If You're Thinking About Adopting a Pit Bull
Do it with open eyes and a real commitment. Learn about the breed. Invest in training, not because Pit Bulls need it more than other dogs, but because a well-trained dog of any breed is a safer, happier dog and training deepens your bond in a way nothing else does. Socialize early and often. Be a responsible advocate for your dog in public spaces.
And know that what you'll get in return is one of the most loyal, loving, people-oriented dogs that exists. Pit Bulls were once known for their gentle nature with children. That history got buried under decades of bad press. But spend an afternoon with Glo and you'll understand exactly where that reputation came from.
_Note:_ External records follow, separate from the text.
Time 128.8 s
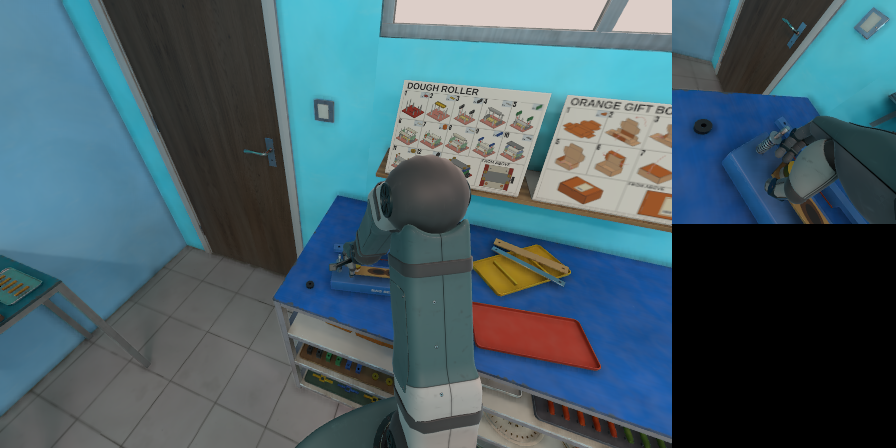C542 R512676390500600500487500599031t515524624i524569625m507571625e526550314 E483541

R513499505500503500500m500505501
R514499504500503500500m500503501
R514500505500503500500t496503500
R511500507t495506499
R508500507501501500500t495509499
If you live in an area with BSL (breed-specific legislation) that restricts or bans Pit Bulls, check your local laws before adopting. Many areas are moving away from BSL as the evidence against its effectiveness grows, but some restrictions still exist and your dog deserves to be somewhere they're legally protected.
Glo's Story Didn't End the Way I Planned
I want to be honest with you about how Glo's story ended. Because if this article is going to mean anything, if it's going to be real, it has to include all of it.
It was an ordinary day. I had been working on a special little space for my dogs, their own tiny home in the backyard. I gave them a potty break like I did every single day. We were all outside together. My sister had just finished petting all four of them. I announced it was time to go back inside.
And then Glo lunged at Bentley.
She grabbed him by the chest and throat and shook him. There is no other way to say it. There is no reasoning with a dog in that state, I knew that from years of veterinary experience, and I knew it in that moment with every part of me. It was pure chaos. It was heartbreaking to watch.
I rushed Bentley to the emergency vet. He was in critical condition, I already knew that from the moment it happened. Bentley had already been through so much in his 12 years. Two torn Achilles tendons, one of them from running in the backyard with Glo. Cancer. Heart problems. He had fought through all of it. I didn't want him to suffer any longer. Bentley crossed the rainbow bridge that Thursday.
A week later, I made the most painful decision of my life for Glo.
I spoke with rescues. I spoke with my veterinarian. I thought about it with every part of my heart. I had lost trust. Not in who Glo was, but in what could happen. I have other small dogs. I could not risk it happening to Kody or Sugar. I could not risk it happening to someone else's dog or child. I knew what I had to do. Knowing it was right didn't make it hurt any less.
I had the veterinarian come to the house so Glo could be in a familiar, comfortable place. I never treated her any differently in that final week. I loved her until her very last breath. She crossed over peacefully, surrounded by love, in her home.
Losing both of them, a week apart, was one of the hardest things I have ever lived through. The house felt completely different. It still does.
Glo was the sweetest dog I have ever known. That is the truth. What happened does not change who she was, it does not erase a single moment of the joy she brought, the love she gave, or the way she made everyone who met her fall for her instantly. It makes responsible Pit Bull ownership more important than ever. Know your dog. Manage situations carefully. And understand that loving an animal completely sometimes means making the most impossible decisions on their behalf.
I built this website in dedication to all four of my dogs, Bentley, Kody, Sugar, and Glo. Every article, every tool, every piece of advice comes from the love they gave me and the lessons they taught me. They captured my heart so completely that it made me more compassionate for every animal I encounter.
Glo deserved every good thing. She got as much of it as I could give her. And I will carry her with me always.